CBS News exit poll: Gas prices loom large in the South on Super Tuesday

Republican presidential candidate, former House Speaker Newt Gingrich speaks in Duluth, Ga., Tuesday, March 6, 2012. AP Photo/Evan Vucci

Super Tuesday, Georgia
Voters in Cobb County, one of the largest precincts in the state, participate in the Georgia GOP primary on Tuesday, March 6, 2012, at Noonday Baptist Church in Marietta, Ga.
AP Photo/Atlanta Journal & Constitution, Bob Andres

Updated at 6 p.m. ET

Gas prices were an important factor for a significant majority of voters in primary states today, according to CBS News early exit polling. And as in other states that have voted in the Republican presidential nominating contests, the economy is the top issue for primary voters today, and electability remains the most important candidate quality.

At least seven out of 10 voters in all seven primary states today said gas prices were an "important" factor in their decision, the early exit polling shows. The issue matters most to voters in Georgia, where 81 percent said it was important. The issue was significant in other Southern states as well: 79 percent of Oklahoma primary voters called it important, as did 77 percent of Tennessee voters.

That may be good news for former House Speaker Newt Gingrich, who has campaigned in recent days on a promise to bring gas prices down to $2.50. Gingrich, who has only won one nominating contest so far, is hoping strong performances in Southern states will revive his campaign.

Gingrich makes a play for Tennessee
Obama says he wants lower gas prices

Super Tuesday represents the biggest day in the race for the Republican nomination so far. All told, 419 total delegates at stake in 10 states -- more delegates than have been awarded in all of the previous nominating contests combined.

CBS News is conducting exit polls in the states holding primaries, interviewing voters in person as they leave polling places. The three states holding caucuses this evening do not have entrance or exit polls.

In spite of today's significance, no one will be able to formally clinch the nomination Tuesday. It takes 1,144 delegates for a candidate to formally take the nomination, leaving the contenders with a long way to do. Furthermore, none of Tuesday's contests is winner-take-all. Instead, all 10 states are awarding delegates proportionally, either based on the outcome in congressional districts, a candidate's percentage of the statewide vote, or a combination of the two.

As in previous contests, early exit polling shows that the economy is the most important issue for voters Tuesday. The issue dominates in Massachusetts and Georgia, where 58 percent of voters in both states called it the most important issue. In Oklahoma, by comparison, just 47 percent called the economy the top issue.

Additionally, voters in Tuesday's primary states say that beating President Obama in November is the candidate quality that matters the most. Electability matters the most in Georgia, where 46 percent said it was the most important quality; the next most important quality in Georgia was having the right experience, which 20 percent called the most important. Another 18 percent of Georgia voters were most interested in a "true conservative."

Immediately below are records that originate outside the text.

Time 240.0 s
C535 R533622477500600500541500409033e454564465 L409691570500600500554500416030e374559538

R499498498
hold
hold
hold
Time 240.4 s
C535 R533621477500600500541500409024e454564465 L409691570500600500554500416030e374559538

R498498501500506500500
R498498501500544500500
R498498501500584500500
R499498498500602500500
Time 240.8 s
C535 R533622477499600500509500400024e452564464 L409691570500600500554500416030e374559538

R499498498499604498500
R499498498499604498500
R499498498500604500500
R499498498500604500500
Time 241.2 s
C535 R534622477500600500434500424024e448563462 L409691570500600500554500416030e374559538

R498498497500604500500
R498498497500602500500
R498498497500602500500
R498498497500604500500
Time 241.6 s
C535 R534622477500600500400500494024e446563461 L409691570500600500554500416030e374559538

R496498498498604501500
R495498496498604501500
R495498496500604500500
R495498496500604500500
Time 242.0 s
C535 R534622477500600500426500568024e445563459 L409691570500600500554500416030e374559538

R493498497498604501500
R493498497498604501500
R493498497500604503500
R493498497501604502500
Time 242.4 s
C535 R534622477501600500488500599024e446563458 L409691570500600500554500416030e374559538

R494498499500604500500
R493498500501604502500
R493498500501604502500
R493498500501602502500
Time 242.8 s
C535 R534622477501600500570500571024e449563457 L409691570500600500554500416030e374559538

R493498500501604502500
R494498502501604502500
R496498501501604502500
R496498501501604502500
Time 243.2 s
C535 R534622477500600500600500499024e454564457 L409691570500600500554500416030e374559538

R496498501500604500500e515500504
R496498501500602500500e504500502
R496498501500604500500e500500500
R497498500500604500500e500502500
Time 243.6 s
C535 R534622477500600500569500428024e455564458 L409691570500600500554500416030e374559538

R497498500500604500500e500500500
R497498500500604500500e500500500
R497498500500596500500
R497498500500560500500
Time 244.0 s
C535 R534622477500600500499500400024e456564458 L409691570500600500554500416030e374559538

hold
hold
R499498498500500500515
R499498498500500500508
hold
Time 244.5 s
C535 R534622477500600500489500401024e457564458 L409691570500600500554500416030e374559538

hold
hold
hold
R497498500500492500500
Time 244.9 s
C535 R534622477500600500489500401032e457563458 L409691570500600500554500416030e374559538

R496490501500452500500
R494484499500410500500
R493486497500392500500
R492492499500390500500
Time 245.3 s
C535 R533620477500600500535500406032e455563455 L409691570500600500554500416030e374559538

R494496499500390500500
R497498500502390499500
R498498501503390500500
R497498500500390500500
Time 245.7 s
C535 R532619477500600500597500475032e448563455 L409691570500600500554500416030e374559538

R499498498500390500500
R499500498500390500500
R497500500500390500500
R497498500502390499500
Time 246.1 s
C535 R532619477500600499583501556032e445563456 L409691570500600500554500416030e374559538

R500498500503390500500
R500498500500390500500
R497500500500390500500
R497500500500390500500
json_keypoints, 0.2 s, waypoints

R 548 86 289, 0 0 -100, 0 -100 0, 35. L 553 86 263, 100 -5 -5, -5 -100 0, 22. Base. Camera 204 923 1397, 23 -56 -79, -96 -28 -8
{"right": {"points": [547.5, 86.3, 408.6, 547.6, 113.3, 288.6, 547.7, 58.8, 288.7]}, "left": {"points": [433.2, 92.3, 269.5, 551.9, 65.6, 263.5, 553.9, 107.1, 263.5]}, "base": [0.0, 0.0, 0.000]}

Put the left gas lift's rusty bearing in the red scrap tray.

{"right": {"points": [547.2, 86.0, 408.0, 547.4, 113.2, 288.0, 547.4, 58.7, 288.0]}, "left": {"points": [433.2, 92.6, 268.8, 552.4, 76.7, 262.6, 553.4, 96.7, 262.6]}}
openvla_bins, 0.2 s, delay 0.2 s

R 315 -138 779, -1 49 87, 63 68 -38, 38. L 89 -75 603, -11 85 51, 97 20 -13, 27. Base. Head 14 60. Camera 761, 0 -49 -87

Full Republican delegate scorecard
Nationwide primary results so far

Electability matters the least in Vermont tonight -- though it was still the most important candidate quality -- at 33 percent. Another 25 percent of Vermont voters said they were most interested in a candidate with strong character, while 21 percent were looking for a candidate with the right experience.

The seven states holding primaries today are: Georgia, Massachusetts, Ohio, Oklahoma, Tennessee, Vermont and Virginia. An additional three states are holding caucuses: Alaska, Idaho and North Dakota.

The states voting today are largely Republican-leaning, which may be fitting, since the GOP electorate has yet to coalesce around a nominee. CBS News estimates that so far, Mitt Romney has picked up 187 delegates, Rick Santorum has collected 65, Newt Gingrich has 30, and Ron Paul has collected 20.

In four of the most closely watched states -- Georgia, Ohio, Tennessee and Oklahoma -- at least a quarter of voters made up their minds in the last few days, according to the early exit polling. Most decided on their candidate before that.

In Ohio, 42 percent of Romney's supporters say they strongly favor him, but a similar percentage, 44 percent, have reservations about him. Another 12 percent said they simply disliked the other candidates.

Similarly, 38 percent of Santorum's Ohio supporters strongly favor him, but more (46 percent) have reservations about him. Fourteen percent said they voted for him because they disliked the other candidates.

Three in four Romney supporters in Ohio say they will definitely support the Republican nominee in the fall. But slightly fewer Santorum supporters (six in 10) say they will definitely back the GOP nominee in November.